Much later VP Prof. Gilbert Bukenya was arrested and charged with fraud over Chogm. In 2005, three health ministers were all arrested, charged and locked up in Luzira prison with corruption-related offences in the Global Fund for HIV/Aids, Tuberculosis and Malaria. Recently, junior labour minister Herbert Kabafunzaki passed off more as a footnote for allegedly soliciting a bribe at Serena Hotel.

Judging from its contents, repudiation of Nabanja’s official brief, President Museveni insisted that the diversion, regardless of the excuse, is “political subversion”, and must be punished by legal and political actions. Ministers Mary Goretti Kitutu and Agnes Nanduttu who directly supervised Karamoja and were caught with sheets in their respective homes, and Finance State Minister (Planning) Amos Lugolobi who used them to roof his goat shade should jump on their own than wait for the sack.
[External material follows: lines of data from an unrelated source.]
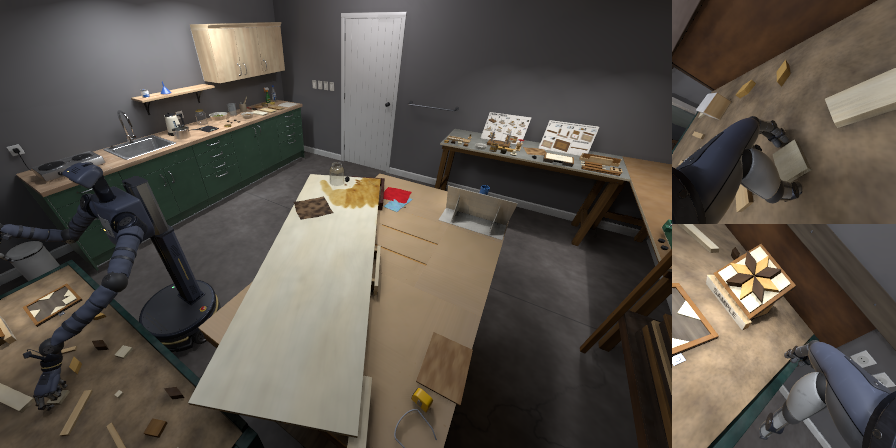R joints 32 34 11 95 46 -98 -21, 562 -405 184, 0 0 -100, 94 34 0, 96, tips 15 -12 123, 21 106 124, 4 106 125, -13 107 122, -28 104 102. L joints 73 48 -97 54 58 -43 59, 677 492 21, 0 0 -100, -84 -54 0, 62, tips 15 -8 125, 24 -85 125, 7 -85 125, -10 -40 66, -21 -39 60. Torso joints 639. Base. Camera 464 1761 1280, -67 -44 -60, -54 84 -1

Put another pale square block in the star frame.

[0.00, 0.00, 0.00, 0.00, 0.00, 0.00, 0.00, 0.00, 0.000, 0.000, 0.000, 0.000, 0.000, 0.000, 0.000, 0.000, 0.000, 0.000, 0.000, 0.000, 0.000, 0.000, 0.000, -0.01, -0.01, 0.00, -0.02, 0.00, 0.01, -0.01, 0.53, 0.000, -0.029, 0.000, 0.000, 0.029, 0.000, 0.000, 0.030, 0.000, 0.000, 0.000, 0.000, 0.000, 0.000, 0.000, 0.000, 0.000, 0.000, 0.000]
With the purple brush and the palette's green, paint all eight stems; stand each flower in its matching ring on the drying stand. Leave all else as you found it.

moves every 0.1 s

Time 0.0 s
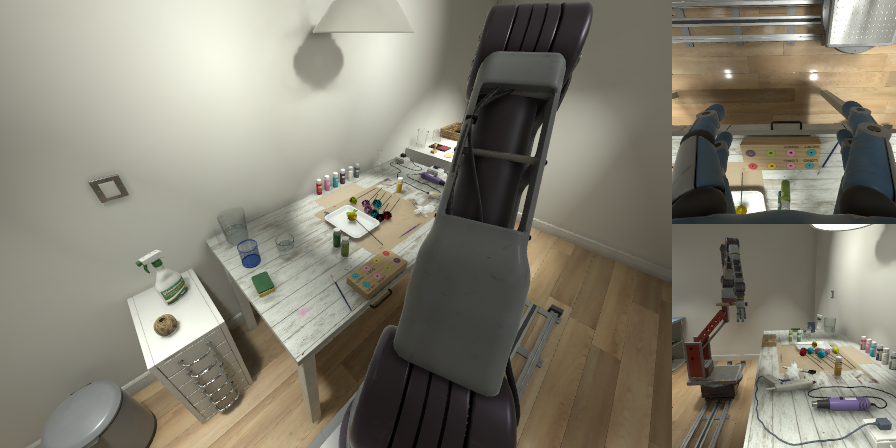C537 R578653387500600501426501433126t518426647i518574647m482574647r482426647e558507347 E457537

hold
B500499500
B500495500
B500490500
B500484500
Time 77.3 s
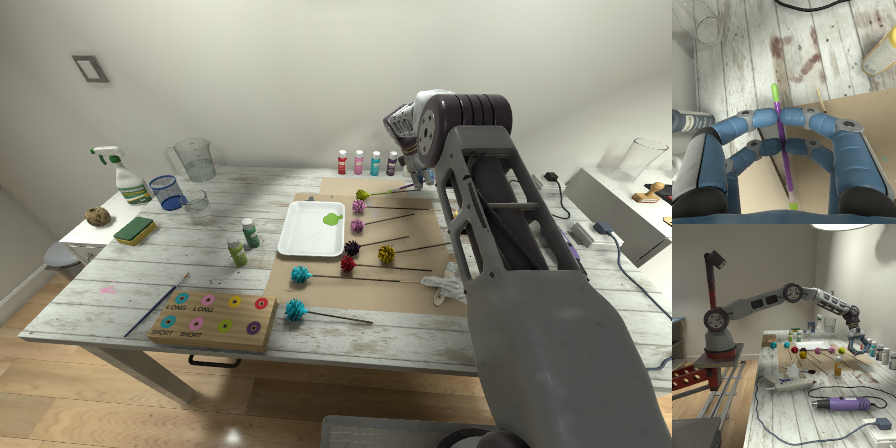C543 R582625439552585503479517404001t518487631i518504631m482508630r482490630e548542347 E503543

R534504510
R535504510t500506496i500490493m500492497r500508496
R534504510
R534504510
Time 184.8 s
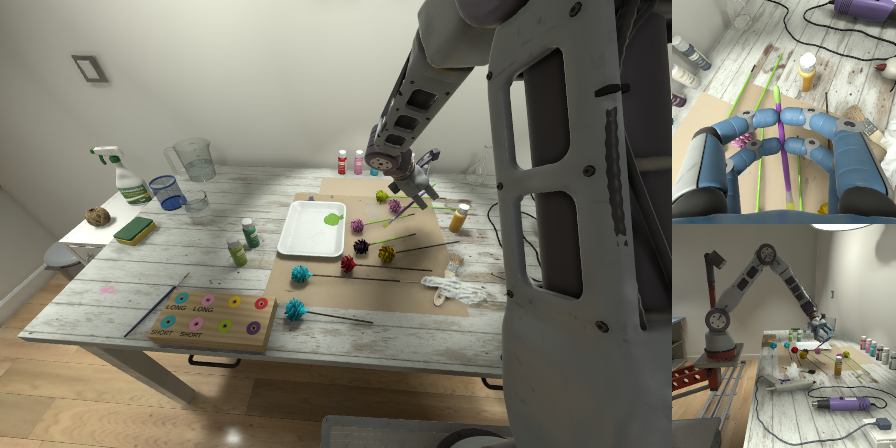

Kitutu, Nanduttu and Lugolobi should jump to demonstrate remorse and own up to personal responsibility. Lugolobi flipped many uncoordinated and unintelligent responses when first exposed by denying knowledge of the sheets, and then falsely claimed that he had given them to a church, before plucking them off his goat shade as if they could sensibly be re-used. A section of top politicians is used to flipping benefits, and a failure or even delay to bring them before courts of law could send a wrong message that the so-called powerful can get away with behaviours that ordinary Ugandans cannot.

Every politician named in the scandal except Kitutu has dubiously insisted that they are innocent of all the allegations which make people wonder why they think the public believes that a vice president or minister can have hundreds of roofing sheets delivered to their well-guarded homes by people presumably unknown to them if they didn’t solicit for them. It’s an indication of the low opinion to which they hold their audiences and think the public is so gullible to believe their crap. 

While these ministers like all Ugandans are entitled to the presumption of innocence and a fair trial before a competent court of law until proven otherwise, they shouldn’t be allowed to invoke sympathy on tribal and religious grounds because after all Museveni appointed them well-knowing their social groupings.

These indictments presumably to be followed by of even higher-profile suspects, should be an eye-opener to top political leaders that flagrant impunity won’t be tolerated. And there are those others perhaps in higher political rankings who believe they cannot be touched because of political expedience but that status should be exploited to keep their dubious involvement in the court of public opinion so they are made to wear the badge of shame.

Having worked closely with Uncle Matia Kasaija over the last twenty-three years, it will pain me to probably see him limping into court sessions for arraignment and trial. Whether this case will be watertight or fail the smell test is a ball game to watch. For now, most Ugandans seem to want to see some blood flowing on the ground. And while no one is above the law in Uganda, everyone deserves a fair legal process. The general public is disgusted and won’t show genuine sympathy, especially to the ministers involved in this saga because there is a widespread perception that top government politicians are inflicting damage on society yet drink generously from the public trough.